そこで、「訳あり品購入後にその生産者の正規品を購入したことがあるか」について聞いたところ、51.7%が「ある」。理由は、「訳あり品がおいしいので正規品も食べてみたくなった」(66.9%)、「周囲に紹介したくなった」(15.8%)、「生産者のファンになった」(14,4%)など。訳あり品をきっかけに、さまざまな好循環が生まれていることも分かった。
ECサイトからの自分用購入では見栄えを軽視
産直アウルの登録生産者に、営農・営漁をする上で取り組んでいるSDGs活動について尋ねると、「規格外野菜や未利用魚の出品」(49.1%)が最多だった。これらから、生産者、ユーザー双方が規格外野菜や未利用魚といった訳あり品の販売・購入を通じて食品ロス削減に取り組んでいることが分かる。昨今、SDGsを意識した活動が注目される中、過剰包装が指摘されることも多いことから、過剰包装だと感じる場面について産直アウルユーザーに聞いた。その結果、回答は分散したが、「ネット通販(電化製品)」が最も多い回答として挙がっていた。一方、ECサイトでの食材購入の梱包は、76.7%が「過剰だと感じていない」と答えていた。

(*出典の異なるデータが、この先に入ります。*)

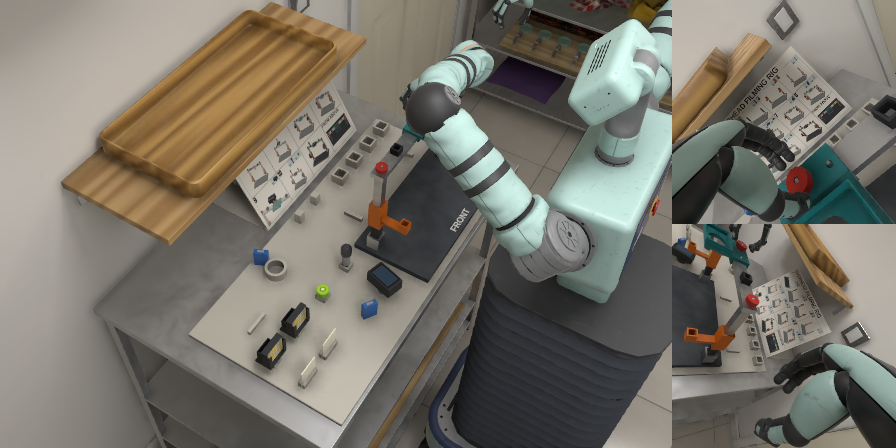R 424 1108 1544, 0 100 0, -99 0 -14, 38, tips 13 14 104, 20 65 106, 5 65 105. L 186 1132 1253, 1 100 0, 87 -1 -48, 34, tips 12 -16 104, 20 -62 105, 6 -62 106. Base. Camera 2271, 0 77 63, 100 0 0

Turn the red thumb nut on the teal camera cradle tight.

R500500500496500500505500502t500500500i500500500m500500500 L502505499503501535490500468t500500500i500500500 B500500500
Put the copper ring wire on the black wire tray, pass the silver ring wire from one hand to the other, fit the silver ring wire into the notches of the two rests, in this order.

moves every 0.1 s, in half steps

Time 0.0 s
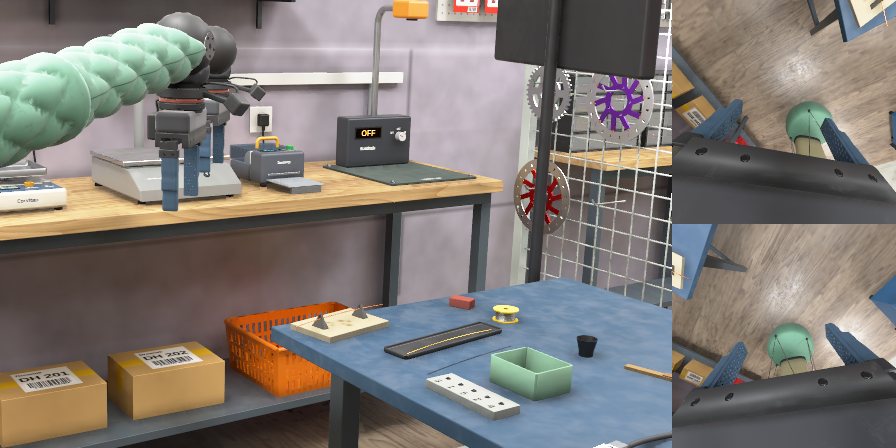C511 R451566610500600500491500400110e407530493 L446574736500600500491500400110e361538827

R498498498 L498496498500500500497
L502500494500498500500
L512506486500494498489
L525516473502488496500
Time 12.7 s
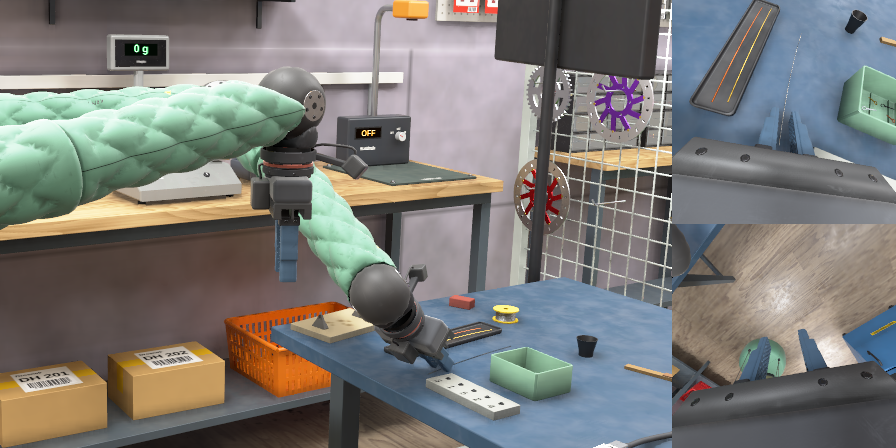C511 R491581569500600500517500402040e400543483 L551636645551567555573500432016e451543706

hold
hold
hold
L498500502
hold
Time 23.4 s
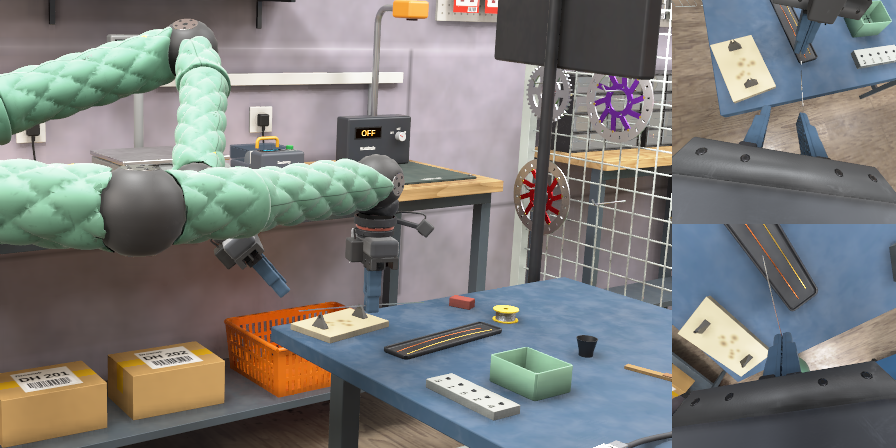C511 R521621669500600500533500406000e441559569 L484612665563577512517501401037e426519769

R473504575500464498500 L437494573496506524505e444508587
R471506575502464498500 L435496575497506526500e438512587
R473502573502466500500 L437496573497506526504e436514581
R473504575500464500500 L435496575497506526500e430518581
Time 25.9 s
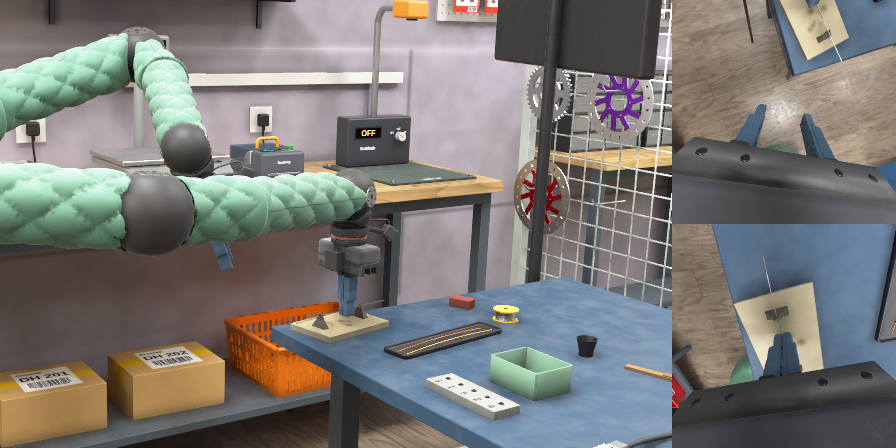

生産者アンケートで尋ねた「現在取り組んでいるSDGs活動」の結果が、「規格外野菜や未利用魚を出品する」の次に「簡易包装」(42.9%)が多かったことから、簡易包装に取り組む生産者の努力がユーザー側にも伝わっているとも捉えられる結果となった。
産直アウルユーザーECサイトで食材を自分用に購入する際に梱包で重要視する点をランキングで尋ねると、「商品保護の機能」(55.2%)と「廃棄しやすい」(51.1%)を挙げる人が多かった。一方、「キレイ・豪華・おしゃれに見える」の項目には4番目以下での回答が多く、自分用での購入では、見栄えに対する重要度は低いことが改めて分かる結果となった。